‘Fragile’: Sting’s brutal murder ballad that transcended the world
Sting has never shied from confronting the harshest of topics across the course of both his career and life at large, whether it has been conflicts, famines, or holding numerous politicians to account. More than most, he understands the intrinsic power that being a rock star holds, and if that means having to use his voice for the voiceless, he’s more than happy to scream from the rooftops on the underdog’s behalf.
That was never more sharply pulled into focus than on the song ‘Fragile’, taken from his 1987 sophomore album Nothing Like the Sun. Responding to the frailty and cruelness of the world in the only way he knew how – through the medium of song – it may not have been one of Sting’s most prolific commercial hits at the time, but the power of the tune has nevertheless resonated down the decades, still holding as much weight now as it did on the day it was written.
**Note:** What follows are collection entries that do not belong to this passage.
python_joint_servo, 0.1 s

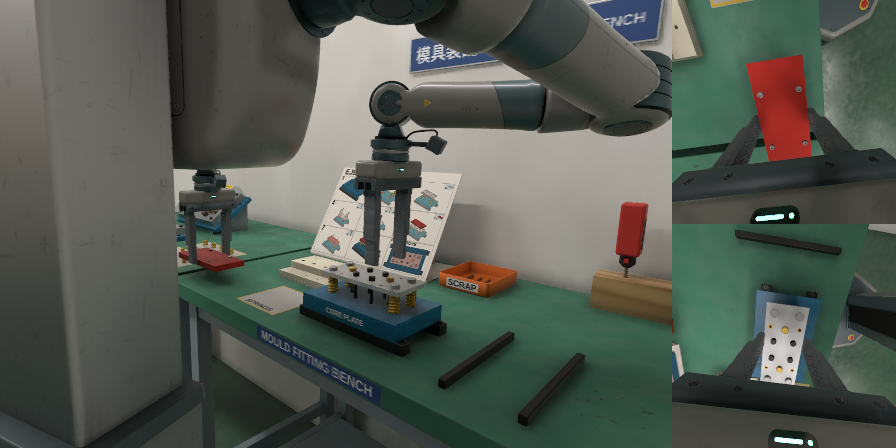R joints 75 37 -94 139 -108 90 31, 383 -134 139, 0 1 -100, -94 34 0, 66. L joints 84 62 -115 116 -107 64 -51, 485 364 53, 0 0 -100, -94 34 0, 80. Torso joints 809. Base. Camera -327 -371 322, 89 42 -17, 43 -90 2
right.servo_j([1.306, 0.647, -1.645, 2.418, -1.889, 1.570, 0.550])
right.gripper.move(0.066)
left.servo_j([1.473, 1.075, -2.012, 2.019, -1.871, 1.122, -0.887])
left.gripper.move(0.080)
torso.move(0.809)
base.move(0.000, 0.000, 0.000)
Called to action as a result of the death of an American amnesty volunteer called Ben Linder, the singer explained to the Independent on Sunday in 1994: “I was reading about a young American in the Peace Corps in Nicaragua who was shot by the Contras. I felt very sad. This guy had gone to Nicaragua to try to help, and ended up being mistaken, deliberately or otherwise, for a Marxist guerrilla. I think there was a lot of that kind of mistake being made. This idea of fragility was a very important one for me. It’s very easy to kill people. It’s almost a casual thing.”
Subsequently reflecting on this harrowing state of affairs in lyrics such as: “If blood will flow when flesh and steel are one/ Drying in the colour of the evening sun/ Tomorrow’s rain will wash the stains away/ But something in our minds will always stay,” although the ballad was rooted in the tragedy of one brutal murder, it has transcended time and space to speak to something far more universal in the harshness of the world.
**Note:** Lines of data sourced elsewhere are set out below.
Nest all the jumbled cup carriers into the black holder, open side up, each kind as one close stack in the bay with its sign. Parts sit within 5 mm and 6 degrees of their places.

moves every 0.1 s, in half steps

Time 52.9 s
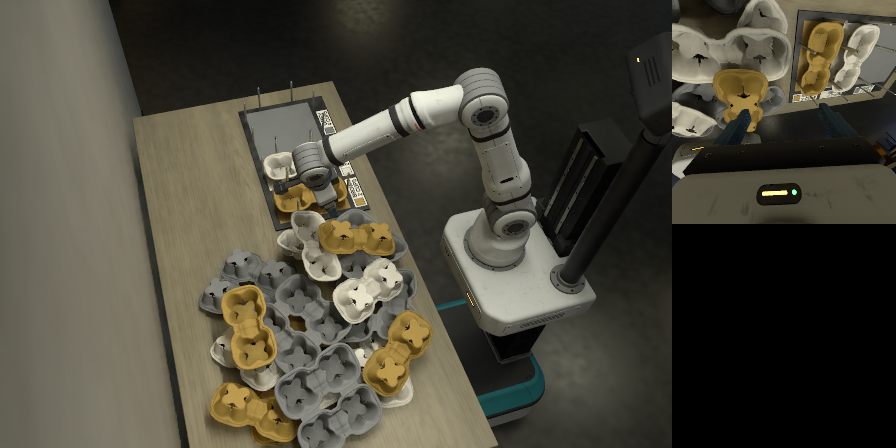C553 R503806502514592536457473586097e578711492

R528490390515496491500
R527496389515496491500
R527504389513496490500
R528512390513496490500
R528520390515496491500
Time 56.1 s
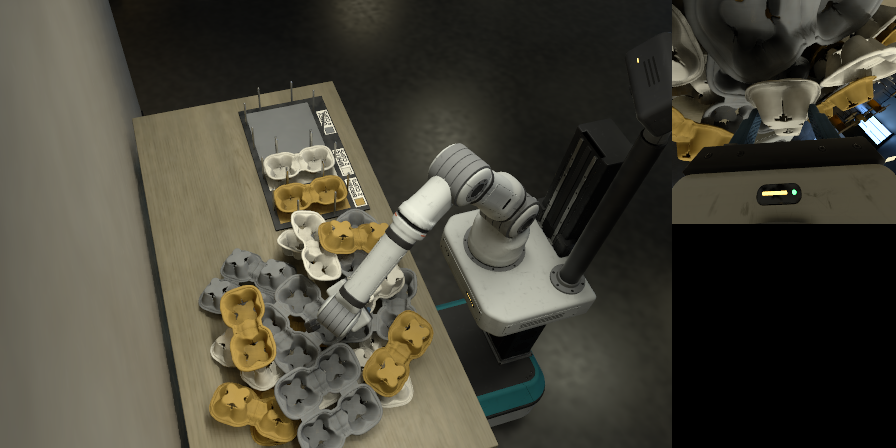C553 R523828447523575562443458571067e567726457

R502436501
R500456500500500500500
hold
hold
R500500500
Sting realised this himself as he continued to perform the song through various seismic moments in world history, including across America during the Gulf War in the early 1990s. “What is interesting is that, even though I’m just singing my songs and they have nothing to do with the war, there are interpretations of songs that can change in a certain context,” he told Now Magazine at the time. “I sing a song like ‘Fragile’, which has nothing whatever to do with this war, and there’s a line that goes, ‘Nothing comes from violence, nothing ever could’,” he explained, as people continued to relate it to the events around them.
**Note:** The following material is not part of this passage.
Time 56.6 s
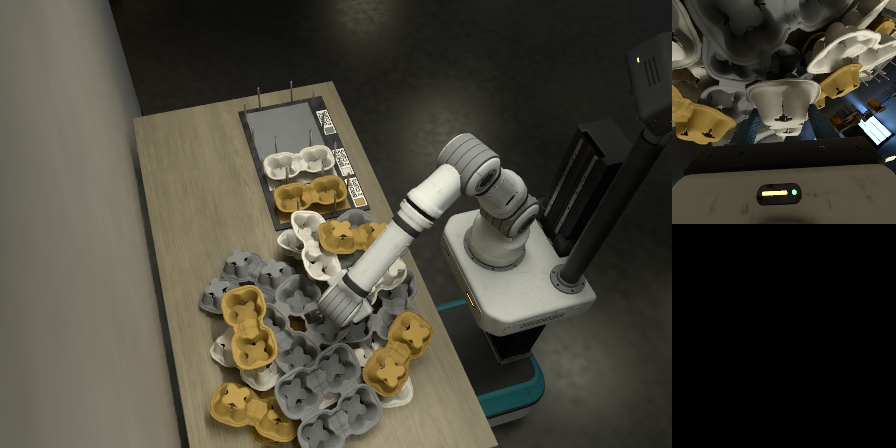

In a contemporary context, although the horrors of war are tragically as pertinent as ever, there are still a myriad of malicious forces that the song’s subject matter can find itself relevant to. Indeed, cast your mind back only a few months, to the Netflix hit series Adolescence, which held a searing mirror up to the social media landscape as a teenage boy killed his female classmate. At the end of the second episode, a school choir are heard performing a song befitting of their harrowing circumstances. You guessed it – it was ‘Fragile’, and suddenly the tune from almost 40 years prior had taken on a whole new terrifying lifeblood.
Although Sting acknowledged that the meaning of ‘Fragile’ changed over time to suit its context, none could ever have imagined how devastatingly relevant this would remain in today’s context. The song was born out of his passion to raise awareness for one brutal murder, but its impact has spoken to a much wider, vulnerable web of tragedy, spanning across all time and space.